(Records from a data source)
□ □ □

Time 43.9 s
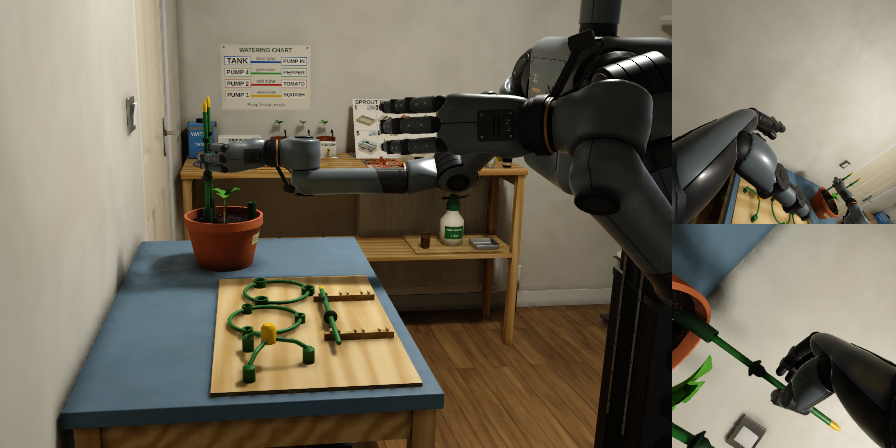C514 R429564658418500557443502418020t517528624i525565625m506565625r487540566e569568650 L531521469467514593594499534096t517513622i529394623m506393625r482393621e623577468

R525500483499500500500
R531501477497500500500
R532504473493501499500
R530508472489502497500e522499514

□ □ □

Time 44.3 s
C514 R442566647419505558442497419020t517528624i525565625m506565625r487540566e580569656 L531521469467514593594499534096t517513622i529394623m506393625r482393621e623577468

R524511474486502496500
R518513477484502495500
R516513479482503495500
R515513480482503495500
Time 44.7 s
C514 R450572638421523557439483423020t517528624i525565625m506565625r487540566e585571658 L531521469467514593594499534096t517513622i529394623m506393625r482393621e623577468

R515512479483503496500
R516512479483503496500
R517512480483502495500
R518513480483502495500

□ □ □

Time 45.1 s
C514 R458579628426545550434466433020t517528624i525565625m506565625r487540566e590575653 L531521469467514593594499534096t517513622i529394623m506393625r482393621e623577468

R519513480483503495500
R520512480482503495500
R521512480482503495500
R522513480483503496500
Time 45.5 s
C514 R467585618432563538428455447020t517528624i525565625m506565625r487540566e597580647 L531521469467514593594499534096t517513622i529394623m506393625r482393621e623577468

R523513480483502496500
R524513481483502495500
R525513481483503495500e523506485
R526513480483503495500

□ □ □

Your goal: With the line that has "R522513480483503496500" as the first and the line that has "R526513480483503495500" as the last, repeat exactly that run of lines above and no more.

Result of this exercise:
R522513480483503496500
Time 45.5 s
C514 R467585618432563538428455447020t517528624i525565625m506565625r487540566e597580647 L531521469467514593594499534096t517513622i529394623m506393625r482393621e623577468

R523513480483502496500
R524513481483502495500
R525513481483503495500e523506485
R526513480483503495500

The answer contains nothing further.